Off Gerry goes again, rescuing Israeli soldier Segen along the way – because he has deduced that the bite of the zombies infects the blood stream. Segen gets bitten on the hand, and Gerry immediately cuts off her lower arm, hoping he has stopped the spread in her system. He counts off the seconds and yes, it has worked.
The remainder of the action involves getting to the lab, getting to the vault with the viruses and antiviruses, and getting these out to the rest of the humans, thus stopping the virus.
And of course, Gerry succeeds.
So why did the movie feel so flat?
The Disengaged Problems with World War Z
The problems in the storytelling are two-fold.
First, the external problem as set up is nearly insurmountable. Although it takes a red blood cell 20 seconds to circle the whole body, the story shows us that in a mere 12 seconds after being bitten the victim dies. The zombie plague successfully infects too fast for most story options. There is almost no doubt that a bite means death. Gerry’s hack job is the only demonstrated evasion of that and it comes late in the story. The speed of the plague mechanism removes the suspense of will-they-or-won’t-they become victims. And Segen’s rescue is played as absolute when she doesn’t die after the 12-count.

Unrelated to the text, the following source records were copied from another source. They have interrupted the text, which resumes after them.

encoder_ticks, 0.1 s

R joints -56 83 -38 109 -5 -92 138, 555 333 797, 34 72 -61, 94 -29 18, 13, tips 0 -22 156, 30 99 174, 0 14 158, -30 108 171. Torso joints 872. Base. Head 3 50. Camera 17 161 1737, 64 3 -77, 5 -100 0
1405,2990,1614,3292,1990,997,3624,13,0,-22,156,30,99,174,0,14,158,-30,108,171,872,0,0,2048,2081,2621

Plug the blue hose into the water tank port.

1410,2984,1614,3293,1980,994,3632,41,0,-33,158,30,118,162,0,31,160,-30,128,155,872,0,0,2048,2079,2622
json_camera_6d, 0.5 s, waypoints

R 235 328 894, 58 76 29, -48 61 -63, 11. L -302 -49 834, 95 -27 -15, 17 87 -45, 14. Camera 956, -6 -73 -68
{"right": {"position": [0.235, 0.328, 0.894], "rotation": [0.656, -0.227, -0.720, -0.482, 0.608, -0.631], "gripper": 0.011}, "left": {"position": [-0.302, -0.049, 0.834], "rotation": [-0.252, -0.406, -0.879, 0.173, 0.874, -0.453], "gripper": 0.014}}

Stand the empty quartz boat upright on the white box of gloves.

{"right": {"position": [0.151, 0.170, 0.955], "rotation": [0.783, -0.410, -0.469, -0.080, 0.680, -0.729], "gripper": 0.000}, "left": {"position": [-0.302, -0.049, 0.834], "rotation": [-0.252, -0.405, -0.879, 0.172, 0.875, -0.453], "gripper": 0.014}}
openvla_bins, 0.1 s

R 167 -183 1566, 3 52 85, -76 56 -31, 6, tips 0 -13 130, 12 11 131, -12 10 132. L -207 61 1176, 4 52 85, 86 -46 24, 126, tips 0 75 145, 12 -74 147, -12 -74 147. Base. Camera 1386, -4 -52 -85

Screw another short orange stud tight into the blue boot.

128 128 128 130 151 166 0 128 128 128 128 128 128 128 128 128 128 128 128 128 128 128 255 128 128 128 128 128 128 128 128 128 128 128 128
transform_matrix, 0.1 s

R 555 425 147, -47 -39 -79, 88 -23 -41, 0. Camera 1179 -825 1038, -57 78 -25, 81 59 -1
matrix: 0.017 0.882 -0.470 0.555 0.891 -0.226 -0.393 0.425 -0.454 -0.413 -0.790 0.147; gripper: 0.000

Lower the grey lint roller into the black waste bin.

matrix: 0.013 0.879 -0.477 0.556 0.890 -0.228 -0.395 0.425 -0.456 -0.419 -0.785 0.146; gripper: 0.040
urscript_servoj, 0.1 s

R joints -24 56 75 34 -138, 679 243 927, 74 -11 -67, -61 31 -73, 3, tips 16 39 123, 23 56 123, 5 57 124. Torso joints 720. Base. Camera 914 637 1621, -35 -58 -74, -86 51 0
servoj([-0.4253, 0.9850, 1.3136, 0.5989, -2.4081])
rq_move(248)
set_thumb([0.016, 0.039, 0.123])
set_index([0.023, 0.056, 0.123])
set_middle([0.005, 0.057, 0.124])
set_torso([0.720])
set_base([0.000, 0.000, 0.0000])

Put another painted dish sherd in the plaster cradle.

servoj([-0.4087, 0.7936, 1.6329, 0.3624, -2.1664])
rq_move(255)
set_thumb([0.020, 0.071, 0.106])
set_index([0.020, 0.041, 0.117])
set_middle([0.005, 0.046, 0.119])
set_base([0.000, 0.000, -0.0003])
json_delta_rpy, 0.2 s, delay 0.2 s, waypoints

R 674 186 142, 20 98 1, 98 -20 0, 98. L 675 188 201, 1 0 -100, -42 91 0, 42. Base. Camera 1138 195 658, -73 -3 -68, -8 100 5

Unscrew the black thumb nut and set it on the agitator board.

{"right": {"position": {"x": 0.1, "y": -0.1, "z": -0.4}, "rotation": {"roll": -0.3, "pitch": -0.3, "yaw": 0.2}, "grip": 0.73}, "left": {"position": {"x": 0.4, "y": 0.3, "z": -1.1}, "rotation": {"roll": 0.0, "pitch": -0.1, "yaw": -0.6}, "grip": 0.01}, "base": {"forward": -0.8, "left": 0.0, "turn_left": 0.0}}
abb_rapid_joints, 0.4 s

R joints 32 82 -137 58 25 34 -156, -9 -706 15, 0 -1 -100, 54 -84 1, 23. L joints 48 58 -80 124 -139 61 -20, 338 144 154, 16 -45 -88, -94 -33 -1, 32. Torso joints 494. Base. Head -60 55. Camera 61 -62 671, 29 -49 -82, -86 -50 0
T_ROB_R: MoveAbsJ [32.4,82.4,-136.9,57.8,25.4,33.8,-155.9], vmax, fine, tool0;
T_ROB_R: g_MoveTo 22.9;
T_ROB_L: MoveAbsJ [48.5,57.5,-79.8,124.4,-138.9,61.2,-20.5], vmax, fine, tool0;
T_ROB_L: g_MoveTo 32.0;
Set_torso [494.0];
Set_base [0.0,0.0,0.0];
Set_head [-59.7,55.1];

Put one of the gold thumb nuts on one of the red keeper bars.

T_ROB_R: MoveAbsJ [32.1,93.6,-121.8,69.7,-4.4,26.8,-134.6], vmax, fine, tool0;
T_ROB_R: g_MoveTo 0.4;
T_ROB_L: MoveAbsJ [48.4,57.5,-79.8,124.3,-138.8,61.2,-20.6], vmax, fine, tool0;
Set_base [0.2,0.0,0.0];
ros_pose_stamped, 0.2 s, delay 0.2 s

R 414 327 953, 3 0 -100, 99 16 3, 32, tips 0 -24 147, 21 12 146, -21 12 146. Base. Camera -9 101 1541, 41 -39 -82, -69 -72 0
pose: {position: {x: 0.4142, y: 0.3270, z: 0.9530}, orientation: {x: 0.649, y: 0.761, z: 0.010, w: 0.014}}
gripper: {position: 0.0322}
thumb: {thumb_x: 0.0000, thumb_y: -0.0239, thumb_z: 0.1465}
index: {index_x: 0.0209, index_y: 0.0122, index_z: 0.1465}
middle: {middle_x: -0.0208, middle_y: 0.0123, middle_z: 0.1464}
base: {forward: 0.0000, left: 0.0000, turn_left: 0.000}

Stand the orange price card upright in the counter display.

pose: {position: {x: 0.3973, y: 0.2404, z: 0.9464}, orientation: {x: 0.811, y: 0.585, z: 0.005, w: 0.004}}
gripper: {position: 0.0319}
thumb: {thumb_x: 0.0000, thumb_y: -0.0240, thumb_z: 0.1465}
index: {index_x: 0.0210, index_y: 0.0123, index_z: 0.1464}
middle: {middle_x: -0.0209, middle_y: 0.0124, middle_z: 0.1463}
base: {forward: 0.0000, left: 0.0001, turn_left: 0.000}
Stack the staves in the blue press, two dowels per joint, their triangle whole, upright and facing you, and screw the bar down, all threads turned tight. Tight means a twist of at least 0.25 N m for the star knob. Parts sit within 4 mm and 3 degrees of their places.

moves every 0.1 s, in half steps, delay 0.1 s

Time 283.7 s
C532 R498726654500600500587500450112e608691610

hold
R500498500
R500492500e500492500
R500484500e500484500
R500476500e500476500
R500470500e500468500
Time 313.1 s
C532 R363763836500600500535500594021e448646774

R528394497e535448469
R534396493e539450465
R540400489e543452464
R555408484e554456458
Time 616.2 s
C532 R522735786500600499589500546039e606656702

The second major problem is the emotional connection of the audience with Gerry – or rather, the lack of it. He’s an observer, primarily, and that makes the character distanced from the audience from the start. It isn’t that Observer characters are completely unappealing, they are not. Famous and popular Observer characters would be Sherlock Holmes or Star Trek’s Mr. Spock. But both of those characters are mediated by a more emotive character that the audience connects to. Gerry, however, is basically all alone. His family is left behind early, and Segen, other than being a fellow survivor, has no emotional connection to him. So there is no emotional mediator for the audience, no one who can reflect Gerry’s internal emotions and challenges.
For the audience, Gerry Lane (no matter how well played by Brad Pitt) is about as emotionally engaging as the zombies he is trying to stop. There’s plenty of action and spectacle to the story, but considering the global threat, the emotional ride is rather flat.
What Could Have Been Done?
Assuming the premise of the zombie plague and its solution remained the same – in the first act, when the family is escaping, have one of the Lane’s daughters get bitten and they have to leave her (she’s now dead and a zombie). This puts a high emotional charge between Gerry and his wife. When Gerry is sent on the quest, his wife goes with him, as his working partner (easy enough to give her a backstory and expertise that matches his). In Israel, instead of rescuing Segen, who has no emotional connection to Gerry, have it be Gerry’s wife that must be saved by lopping off part of her arm. These changes would have engaged the audience far more, for in addition to the global question of stopping the zombies, there would be the emotional question of whether the relationship between Gerry and his wife would survive.
An engaging story has to intensely make the audience not want to be a zombie. To do that, the main character they are following has to be much more than an emotionally disengaged zombie.